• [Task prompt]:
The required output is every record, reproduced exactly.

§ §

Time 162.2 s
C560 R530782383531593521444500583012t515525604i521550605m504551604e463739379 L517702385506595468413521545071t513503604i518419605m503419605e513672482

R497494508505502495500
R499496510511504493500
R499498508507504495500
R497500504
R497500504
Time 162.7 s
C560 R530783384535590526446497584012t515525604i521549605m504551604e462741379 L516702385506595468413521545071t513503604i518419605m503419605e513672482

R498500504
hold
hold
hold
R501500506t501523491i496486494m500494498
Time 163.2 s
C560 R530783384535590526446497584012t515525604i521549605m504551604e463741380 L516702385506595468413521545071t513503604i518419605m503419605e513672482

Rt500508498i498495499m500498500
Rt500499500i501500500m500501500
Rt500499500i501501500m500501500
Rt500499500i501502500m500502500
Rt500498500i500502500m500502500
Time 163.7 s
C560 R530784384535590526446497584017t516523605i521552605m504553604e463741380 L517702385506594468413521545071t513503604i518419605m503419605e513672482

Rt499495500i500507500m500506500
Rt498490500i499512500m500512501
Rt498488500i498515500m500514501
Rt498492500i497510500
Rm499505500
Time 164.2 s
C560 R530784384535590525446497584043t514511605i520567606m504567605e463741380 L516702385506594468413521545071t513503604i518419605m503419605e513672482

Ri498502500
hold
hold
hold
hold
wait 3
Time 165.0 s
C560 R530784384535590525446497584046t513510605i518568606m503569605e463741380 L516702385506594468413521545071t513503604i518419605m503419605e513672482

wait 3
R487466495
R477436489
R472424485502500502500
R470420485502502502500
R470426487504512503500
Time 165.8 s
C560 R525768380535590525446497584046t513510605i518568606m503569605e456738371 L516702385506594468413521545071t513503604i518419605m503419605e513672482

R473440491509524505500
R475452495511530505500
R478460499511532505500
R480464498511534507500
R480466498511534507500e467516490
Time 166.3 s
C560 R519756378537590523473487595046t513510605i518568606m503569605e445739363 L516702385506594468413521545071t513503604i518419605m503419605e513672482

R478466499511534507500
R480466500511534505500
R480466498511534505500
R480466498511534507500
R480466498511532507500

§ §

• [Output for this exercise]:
Time 162.2 s
C560 R530782383531593521444500583012t515525604i521550605m504551604e463739379 L517702385506595468413521545071t513503604i518419605m503419605e513672482

R497494508505502495500
R499496510511504493500
R499498508507504495500
R497500504
R497500504
Time 162.7 s
C560 R530783384535590526446497584012t515525604i521549605m504551604e462741379 L516702385506595468413521545071t513503604i518419605m503419605e513672482

R498500504
hold
hold
hold
R501500506t501523491i496486494m500494498
Time 163.2 s
C560 R530783384535590526446497584012t515525604i521549605m504551604e463741380 L516702385506595468413521545071t513503604i518419605m503419605e513672482

Rt500508498i498495499m500498500
Rt500499500i501500500m500501500
Rt500499500i501501500m500501500
Rt500499500i501502500m500502500
Rt500498500i500502500m500502500
Time 163.7 s
C560 R530784384535590526446497584017t516523605i521552605m504553604e463741380 L517702385506594468413521545071t513503604i518419605m503419605e513672482

Rt499495500i500507500m500506500
Rt498490500i499512500m500512501
Rt498488500i498515500m500514501
Rt498492500i497510500
Rm499505500
Time 164.2 s
C560 R530784384535590525446497584043t514511605i520567606m504567605e463741380 L516702385506594468413521545071t513503604i518419605m503419605e513672482

Ri498502500
hold
hold
hold
hold
wait 3
Time 165.0 s
C560 R530784384535590525446497584046t513510605i518568606m503569605e463741380 L516702385506594468413521545071t513503604i518419605m503419605e513672482

wait 3
R487466495
R477436489
R472424485502500502500
R470420485502502502500
R470426487504512503500
Time 165.8 s
C560 R525768380535590525446497584046t513510605i518568606m503569605e456738371 L516702385506594468413521545071t513503604i518419605m503419605e513672482

R473440491509524505500
R475452495511530505500
R478460499511532505500
R480464498511534507500
R480466498511534507500e467516490
Time 166.3 s
C560 R519756378537590523473487595046t513510605i518568606m503569605e445739363 L516702385506594468413521545071t513503604i518419605m503419605e513672482

R478466499511534507500
R480466500511534505500
R480466498511534505500
R480466498511534507500
R480466498511532507500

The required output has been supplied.